The sea rolled on to the beach to break in quiet, gentle wavelets. He glanced unconsciously at the water and an idea came into his mind. He knew it wouldn’t be long before the strengthening wind whipped the wavelets into crashing rollers, and the thought of what he was planning to do made him feel quite cold. He looked back at the German who was completely absorbed in sifting through the contents of the kitbag. Billy knew his chance would not come again; he had to act now. He crawled on his belly from the narrow wedge of shingle on which he had been hiding and slid down the beach into the water without making a sound.

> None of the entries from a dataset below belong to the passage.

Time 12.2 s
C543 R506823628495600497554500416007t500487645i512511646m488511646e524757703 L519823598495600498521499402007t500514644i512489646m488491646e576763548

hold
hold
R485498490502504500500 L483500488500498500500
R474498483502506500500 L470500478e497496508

He felt its chill immediately. It took his breath away but he ignored the discomfort and submerged himself completely. Once he was beneath the surface he clawed at the stony bottom to draw his massive frame down. He took care not to move his legs because he was afraid of breaking the surface with a giveaway splash.
He pulled carefully at the stones until he felt his lungs were about to demand air with a force that would draw in vast gulps of water to drown him. He fought down a desperate urge to push hard to the surface, but allowed himself to float.gently upwards. He broke the water without a sound. Turning carefully he was relieved to see he had swum about thirty yards from the beach. He could still make out the figure of the German bent over the kitbag. Closing his legs together and bringing him arms down by his sides, Billy sunk beneath the surface. He swam away from the cove, heading round a small headland to a beach he often visited with his mother. There was a track leading from the beach to his cottage. He swam easily beneath the water, surfacing occasionally to get his bearings. When he had rounded the small headland he swam normally, stroking boldly towards the beach. Although Billy knew he had escaped from the immediate danger he still could not risk being seen, so he left the water as he had entered it, crawling on his belly.

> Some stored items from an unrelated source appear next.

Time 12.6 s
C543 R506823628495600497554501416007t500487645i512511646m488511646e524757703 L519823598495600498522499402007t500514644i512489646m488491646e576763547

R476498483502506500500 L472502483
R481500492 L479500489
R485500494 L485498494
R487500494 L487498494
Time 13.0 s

He was about to stand up and let the sea water cascade from his clothing when he saw another figure. This one sat beside what looked like a rubber dinghy. He was about one hundred yards from Billy's position and paying little attention to what was going on around him. His back was half turned and he seemed to be quite content to look anywhere but in Billy's direction. Over his shoulder was slung a machine gun.

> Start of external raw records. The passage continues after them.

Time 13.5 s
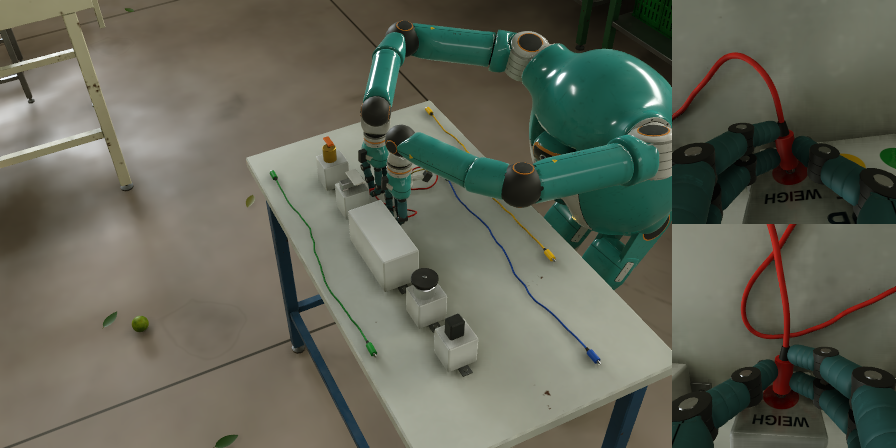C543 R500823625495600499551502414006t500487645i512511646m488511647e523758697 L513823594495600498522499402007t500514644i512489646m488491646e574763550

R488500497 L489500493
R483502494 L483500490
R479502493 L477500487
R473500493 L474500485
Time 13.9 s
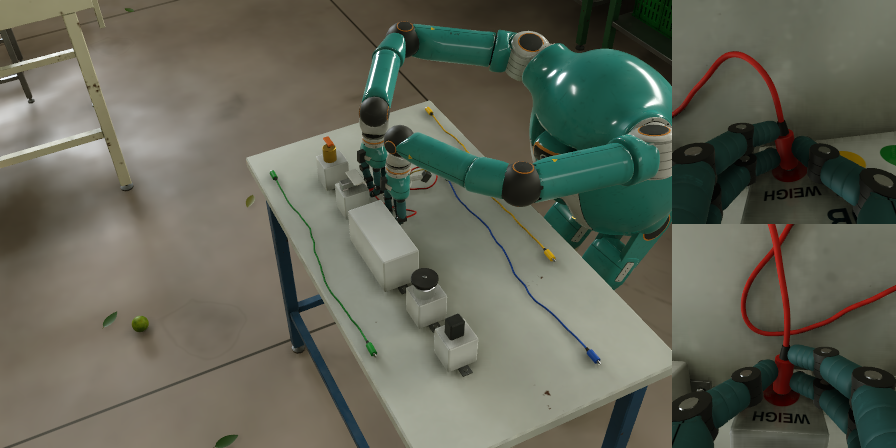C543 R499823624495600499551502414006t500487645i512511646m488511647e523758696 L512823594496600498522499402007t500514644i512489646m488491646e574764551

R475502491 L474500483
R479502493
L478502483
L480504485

By now the rainclouds had almost covered the island and were well into the southern sky. The rain lashed down angled by a rising wind which was beginning to whip the sea into angry, white tops. Billy felt completely wretched. It would have been suicidal to attempt an attack on the armed German. His own physical and mental state precluded it. All he could hope to do now was to reach the sanctuary of his own cottage without being seen. He hauled himself up the cliff path and began the lonely journey to the place he had always known as home.